Złoto szpeci dziewczynę, a piękna kobieta
Piękniejsza w prostéj sukni, niż brzydka w purpurze.
Nareszcie, nie przydadzą jéj wdzięku i stroje
Obok złych obyczajów. Bo złe obyczaje
Brudzą strój najpiękniejszy gorzéj, niźli błoto.
Piękna dosyć ma ozdób.

Chociaż przytoczone miejsca są wzięte z komedyi, a ostatni dialog toczy się między osobami, których obyczajów nie można uważać za obraz obyczajów kobiet rzymskich w ogóle; nie masz w nich jednak przesady, kiedy w r. 215 przed Chr. potrzeba było już prawa zabraniającego kobietom zbytku. Rzymianie czuli wtenczas jeszcze, że zbytek u kobiet w stroju jest źródłem wszystkich następnie ich błędów, a nawet i występków.

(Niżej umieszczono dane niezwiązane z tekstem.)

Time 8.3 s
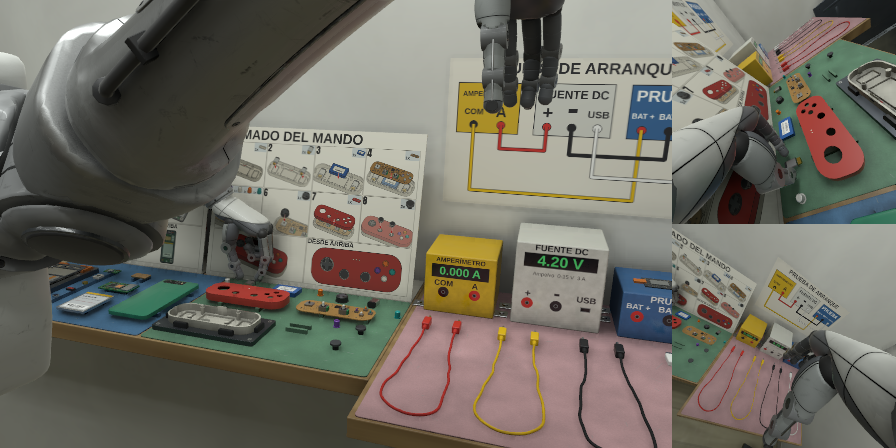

Kajusz Oppiusz trybun ludu widząc niebezpieczeństwo zagrażające państwu i początek upadku moralności kobiet, a tém samem moralności ogólnéj, przeprowadził prawo, ażeby żadna kobieta nie miała złota więcéj, jak 1/24 rzymskiego funta; aby nie chodziła w sukniach pstrych, aby w mieście nie jeździła w karocy, albo na 1000 kroków od miasta z wyjątkiem ofiar. Ale paniom rzymskim skłonnym do wygód i zbytku, tak niezadługo uciążliwém stało się to prawo, iż potrafiły pozyskać dla siebie trybunów M. Fundaniusza i L. Waleriusza, którzy roku 195 przed Chr. wystąpili do ludu z wnioskiem o usunięcie go. Jak wielkie znaczenie państwo rzymskie sprawie téj przyznawało, widać z opisu Liwiusza, który jéj przebieg w tych opowiada słowach[1]:

„Trybunowie ludu Marek i Publiusz Juniuszowie Brutusowie wystąpili w obronie prawa Oppiuszowego i oświadczyli, iż nie dozwolą go usunąć. Ze stanu rycerskiego wystąpiło wielu to po téj, to po owéj stronie. Kapitol pełen był ludzi sprzyjających, albo przeciwnych prawu. Kobiety nie dały się zatrzymać w domu ani przez rady, ani przez wzgląd na przyzwoitość, ani przez rozkaz mężów; wszystkie ulice i przystępy do rynku obsadziły, prosząc mężów idących

  1. 34, 1.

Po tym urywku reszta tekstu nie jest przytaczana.